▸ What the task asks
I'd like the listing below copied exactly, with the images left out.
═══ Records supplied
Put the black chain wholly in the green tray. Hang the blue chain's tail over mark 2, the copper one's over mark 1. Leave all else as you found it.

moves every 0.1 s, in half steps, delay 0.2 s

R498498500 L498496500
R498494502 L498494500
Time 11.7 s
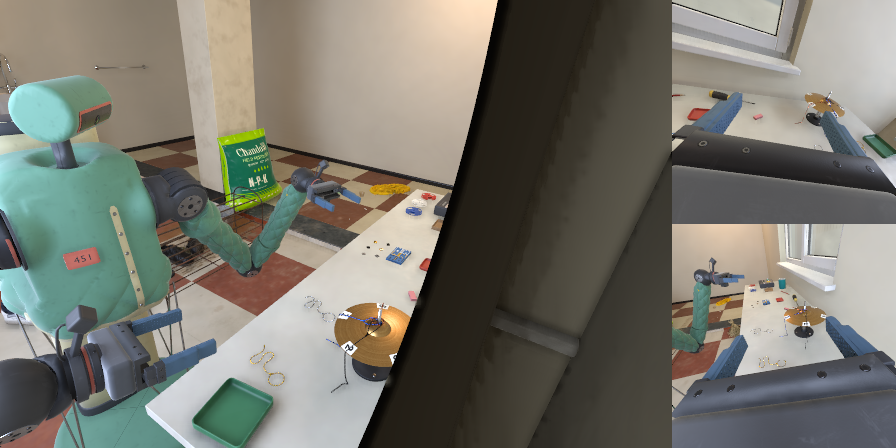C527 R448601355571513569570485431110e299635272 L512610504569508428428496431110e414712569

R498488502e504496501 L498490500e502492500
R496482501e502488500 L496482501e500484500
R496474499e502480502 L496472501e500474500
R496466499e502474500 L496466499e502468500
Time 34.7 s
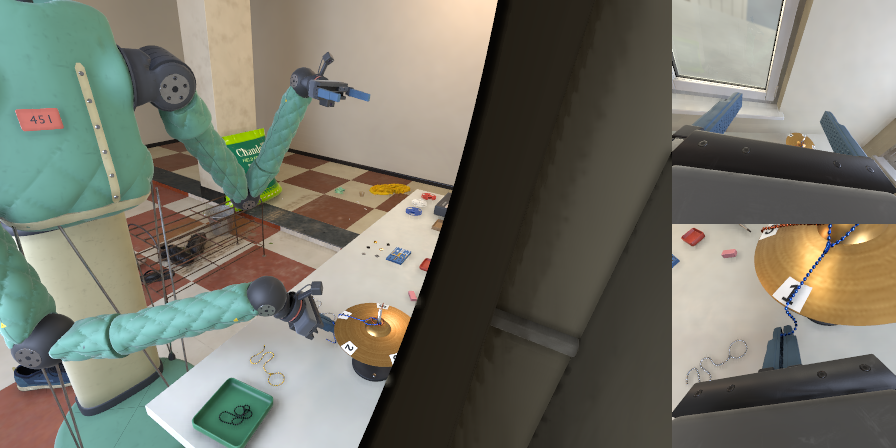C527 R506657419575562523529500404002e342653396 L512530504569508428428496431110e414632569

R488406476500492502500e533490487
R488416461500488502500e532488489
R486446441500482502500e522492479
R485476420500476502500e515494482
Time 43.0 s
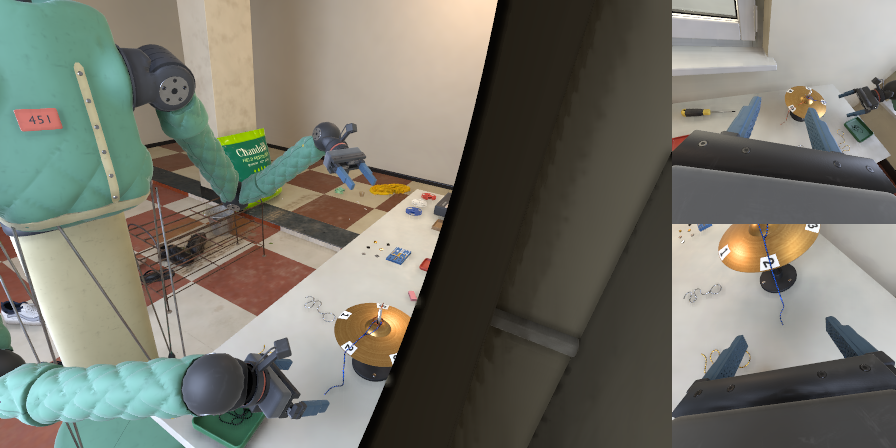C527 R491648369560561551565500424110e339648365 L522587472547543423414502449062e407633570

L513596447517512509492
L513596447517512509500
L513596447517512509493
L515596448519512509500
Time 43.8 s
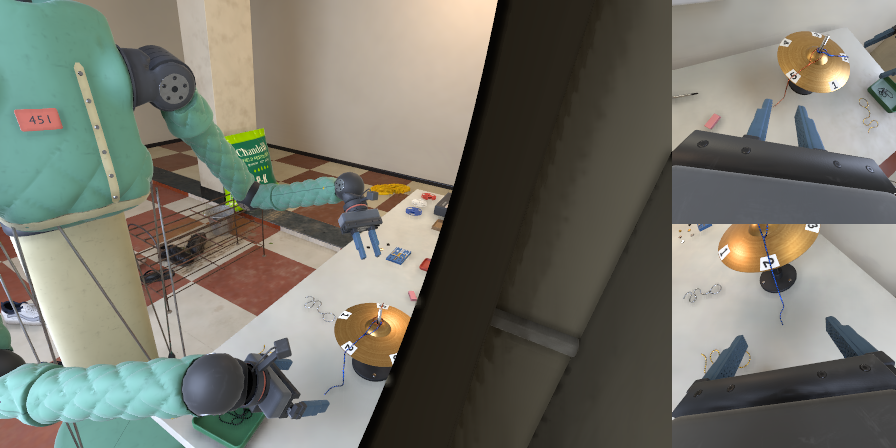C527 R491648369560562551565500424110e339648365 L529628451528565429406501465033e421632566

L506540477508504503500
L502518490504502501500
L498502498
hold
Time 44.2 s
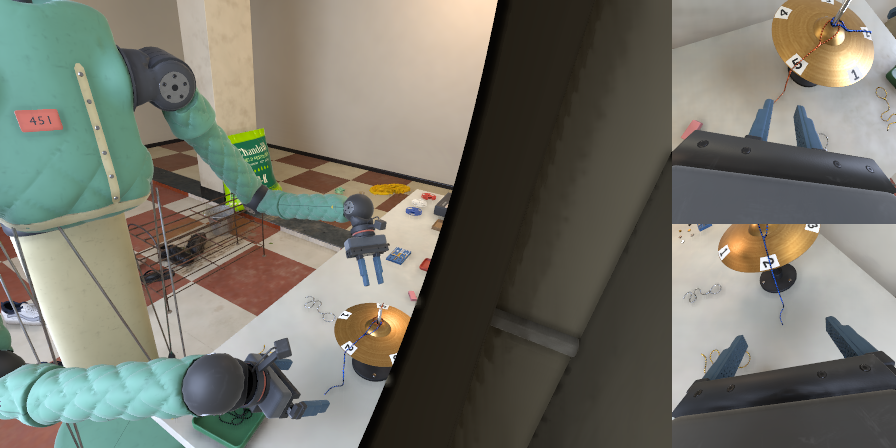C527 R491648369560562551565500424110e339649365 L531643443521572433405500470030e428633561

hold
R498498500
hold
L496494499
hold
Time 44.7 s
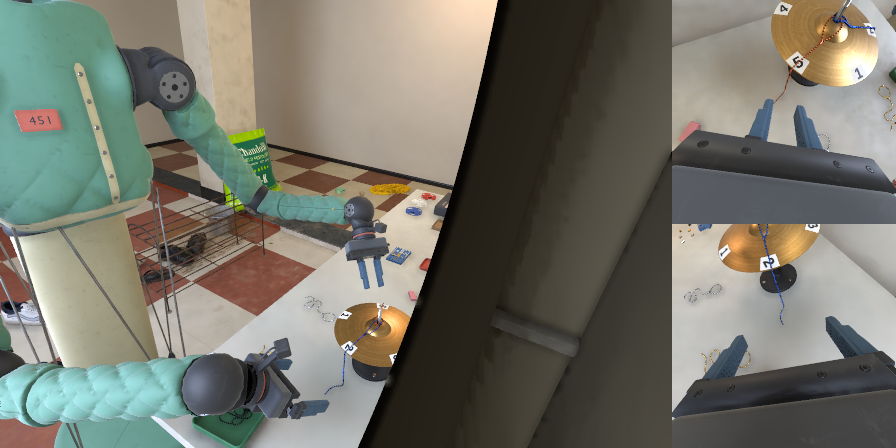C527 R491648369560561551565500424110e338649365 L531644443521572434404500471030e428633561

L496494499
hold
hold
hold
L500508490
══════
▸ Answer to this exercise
Put the black chain wholly in the green tray. Hang the blue chain's tail over mark 2, the copper one's over mark 1. Leave all else as you found it.

moves every 0.1 s, in half steps, delay 0.2 s

R498498500 L498496500
R498494502 L498494500
Time 11.7 s
C527 R448601355571513569570485431110e299635272 L512610504569508428428496431110e414712569

R498488502e504496501 L498490500e502492500
R496482501e502488500 L496482501e500484500
R496474499e502480502 L496472501e500474500
R496466499e502474500 L496466499e502468500
Time 34.7 s
C527 R506657419575562523529500404002e342653396 L512530504569508428428496431110e414632569

R488406476500492502500e533490487
R488416461500488502500e532488489
R486446441500482502500e522492479
R485476420500476502500e515494482
Time 43.0 s
C527 R491648369560561551565500424110e339648365 L522587472547543423414502449062e407633570

L513596447517512509492
L513596447517512509500
L513596447517512509493
L515596448519512509500
Time 43.8 s
C527 R491648369560562551565500424110e339648365 L529628451528565429406501465033e421632566

L506540477508504503500
L502518490504502501500
L498502498
hold
Time 44.2 s
C527 R491648369560562551565500424110e339649365 L531643443521572433405500470030e428633561

hold
R498498500
hold
L496494499
hold
Time 44.7 s
C527 R491648369560561551565500424110e338649365 L531644443521572434404500471030e428633561

L496494499
hold
hold
hold
L500508490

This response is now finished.